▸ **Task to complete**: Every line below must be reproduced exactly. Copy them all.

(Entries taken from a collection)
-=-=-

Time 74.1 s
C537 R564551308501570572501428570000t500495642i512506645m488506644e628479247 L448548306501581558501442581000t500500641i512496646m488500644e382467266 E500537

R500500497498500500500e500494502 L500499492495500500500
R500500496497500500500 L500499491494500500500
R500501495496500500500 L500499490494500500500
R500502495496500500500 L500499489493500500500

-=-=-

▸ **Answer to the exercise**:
Time 74.1 s
C537 R564551308501570572501428570000t500495642i512506645m488506644e628479247 L448548306501581558501442581000t500500641i512496646m488500644e382467266 E500537

R500500497498500500500e500494502 L500499492495500500500
R500500496497500500500 L500499491494500500500
R500501495496500500500 L500499490494500500500
R500502495496500500500 L500499489493500500500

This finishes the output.